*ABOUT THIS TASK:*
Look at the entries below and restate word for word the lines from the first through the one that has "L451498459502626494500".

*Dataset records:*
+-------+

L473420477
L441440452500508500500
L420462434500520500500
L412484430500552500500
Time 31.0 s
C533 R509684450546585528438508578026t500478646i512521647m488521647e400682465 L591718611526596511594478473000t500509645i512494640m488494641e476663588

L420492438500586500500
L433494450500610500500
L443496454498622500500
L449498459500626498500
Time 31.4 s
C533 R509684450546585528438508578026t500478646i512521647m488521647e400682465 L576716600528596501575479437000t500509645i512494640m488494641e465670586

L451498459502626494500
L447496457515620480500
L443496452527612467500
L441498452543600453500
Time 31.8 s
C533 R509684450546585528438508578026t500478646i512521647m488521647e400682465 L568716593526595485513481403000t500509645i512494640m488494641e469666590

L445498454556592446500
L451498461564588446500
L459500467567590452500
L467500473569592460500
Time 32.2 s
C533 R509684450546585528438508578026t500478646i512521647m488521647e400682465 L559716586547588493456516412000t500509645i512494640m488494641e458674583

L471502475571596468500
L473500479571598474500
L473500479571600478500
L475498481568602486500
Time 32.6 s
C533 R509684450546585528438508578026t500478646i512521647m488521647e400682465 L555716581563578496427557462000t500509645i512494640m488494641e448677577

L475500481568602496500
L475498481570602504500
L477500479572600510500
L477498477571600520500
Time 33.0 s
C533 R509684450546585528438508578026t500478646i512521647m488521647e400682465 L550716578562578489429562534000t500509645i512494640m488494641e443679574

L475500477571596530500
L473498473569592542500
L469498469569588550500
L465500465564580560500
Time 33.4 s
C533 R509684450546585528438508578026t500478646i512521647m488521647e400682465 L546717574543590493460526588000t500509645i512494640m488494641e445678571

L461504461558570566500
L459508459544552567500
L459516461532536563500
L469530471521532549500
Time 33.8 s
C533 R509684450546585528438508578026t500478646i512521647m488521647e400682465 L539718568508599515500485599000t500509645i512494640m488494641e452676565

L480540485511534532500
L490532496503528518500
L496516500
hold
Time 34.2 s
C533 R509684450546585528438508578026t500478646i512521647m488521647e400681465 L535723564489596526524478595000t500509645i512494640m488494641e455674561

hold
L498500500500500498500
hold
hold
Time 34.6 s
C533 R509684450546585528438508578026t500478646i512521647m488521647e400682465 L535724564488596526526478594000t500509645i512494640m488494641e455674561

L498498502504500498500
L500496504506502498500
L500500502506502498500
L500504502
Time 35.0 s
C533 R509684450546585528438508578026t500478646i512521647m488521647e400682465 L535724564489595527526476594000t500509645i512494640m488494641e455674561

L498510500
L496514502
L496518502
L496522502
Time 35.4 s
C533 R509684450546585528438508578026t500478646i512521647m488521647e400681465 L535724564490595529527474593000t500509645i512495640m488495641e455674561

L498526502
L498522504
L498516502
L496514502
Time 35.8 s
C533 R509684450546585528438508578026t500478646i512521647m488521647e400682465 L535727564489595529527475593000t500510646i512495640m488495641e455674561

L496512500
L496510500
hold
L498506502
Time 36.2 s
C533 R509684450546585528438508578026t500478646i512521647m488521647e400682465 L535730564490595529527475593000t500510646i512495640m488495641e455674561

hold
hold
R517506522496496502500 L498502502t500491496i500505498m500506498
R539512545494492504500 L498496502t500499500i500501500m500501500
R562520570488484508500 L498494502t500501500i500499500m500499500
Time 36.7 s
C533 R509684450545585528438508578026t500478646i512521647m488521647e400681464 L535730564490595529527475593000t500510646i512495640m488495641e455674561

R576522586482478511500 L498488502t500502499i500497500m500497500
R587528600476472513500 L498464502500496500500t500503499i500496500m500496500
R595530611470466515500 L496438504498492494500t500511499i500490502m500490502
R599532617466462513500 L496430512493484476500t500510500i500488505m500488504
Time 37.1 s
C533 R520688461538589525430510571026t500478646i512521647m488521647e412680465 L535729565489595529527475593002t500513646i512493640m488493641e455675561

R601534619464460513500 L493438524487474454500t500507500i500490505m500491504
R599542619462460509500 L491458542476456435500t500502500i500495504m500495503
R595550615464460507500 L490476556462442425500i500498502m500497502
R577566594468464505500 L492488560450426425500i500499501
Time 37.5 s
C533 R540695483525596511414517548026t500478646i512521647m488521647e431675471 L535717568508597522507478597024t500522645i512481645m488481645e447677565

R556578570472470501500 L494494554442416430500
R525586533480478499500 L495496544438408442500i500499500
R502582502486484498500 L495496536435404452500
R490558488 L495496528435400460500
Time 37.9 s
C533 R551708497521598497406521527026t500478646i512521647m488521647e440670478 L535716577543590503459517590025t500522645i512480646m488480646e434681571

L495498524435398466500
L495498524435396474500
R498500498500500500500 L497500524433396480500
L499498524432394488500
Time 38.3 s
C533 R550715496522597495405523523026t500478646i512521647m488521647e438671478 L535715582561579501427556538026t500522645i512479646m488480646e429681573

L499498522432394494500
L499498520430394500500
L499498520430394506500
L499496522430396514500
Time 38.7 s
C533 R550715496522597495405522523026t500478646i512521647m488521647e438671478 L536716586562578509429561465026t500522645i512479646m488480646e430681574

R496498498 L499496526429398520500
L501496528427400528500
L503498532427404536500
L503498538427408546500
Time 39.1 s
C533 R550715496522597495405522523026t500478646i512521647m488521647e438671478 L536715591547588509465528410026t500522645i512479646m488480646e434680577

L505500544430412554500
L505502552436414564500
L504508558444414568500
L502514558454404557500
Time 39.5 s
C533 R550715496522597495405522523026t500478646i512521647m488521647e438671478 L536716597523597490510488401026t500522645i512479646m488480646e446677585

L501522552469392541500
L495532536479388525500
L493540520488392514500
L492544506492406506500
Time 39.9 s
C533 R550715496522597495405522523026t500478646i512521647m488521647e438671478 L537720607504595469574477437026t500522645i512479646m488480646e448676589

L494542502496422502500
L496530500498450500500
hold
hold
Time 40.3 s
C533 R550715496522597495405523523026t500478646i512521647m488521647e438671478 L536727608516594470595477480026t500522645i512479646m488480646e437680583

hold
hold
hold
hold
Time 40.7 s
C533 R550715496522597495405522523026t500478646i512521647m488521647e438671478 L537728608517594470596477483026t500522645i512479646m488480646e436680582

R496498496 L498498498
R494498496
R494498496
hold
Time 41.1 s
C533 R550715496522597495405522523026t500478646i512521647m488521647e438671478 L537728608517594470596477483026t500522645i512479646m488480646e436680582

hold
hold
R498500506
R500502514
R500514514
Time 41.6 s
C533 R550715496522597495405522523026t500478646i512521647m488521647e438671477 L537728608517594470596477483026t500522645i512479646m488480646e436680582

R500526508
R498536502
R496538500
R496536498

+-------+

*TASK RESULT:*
L473420477
L441440452500508500500
L420462434500520500500
L412484430500552500500
Time 31.0 s
C533 R509684450546585528438508578026t500478646i512521647m488521647e400682465 L591718611526596511594478473000t500509645i512494640m488494641e476663588

L420492438500586500500
L433494450500610500500
L443496454498622500500
L449498459500626498500
Time 31.4 s
C533 R509684450546585528438508578026t500478646i512521647m488521647e400682465 L576716600528596501575479437000t500509645i512494640m488494641e465670586

L451498459502626494500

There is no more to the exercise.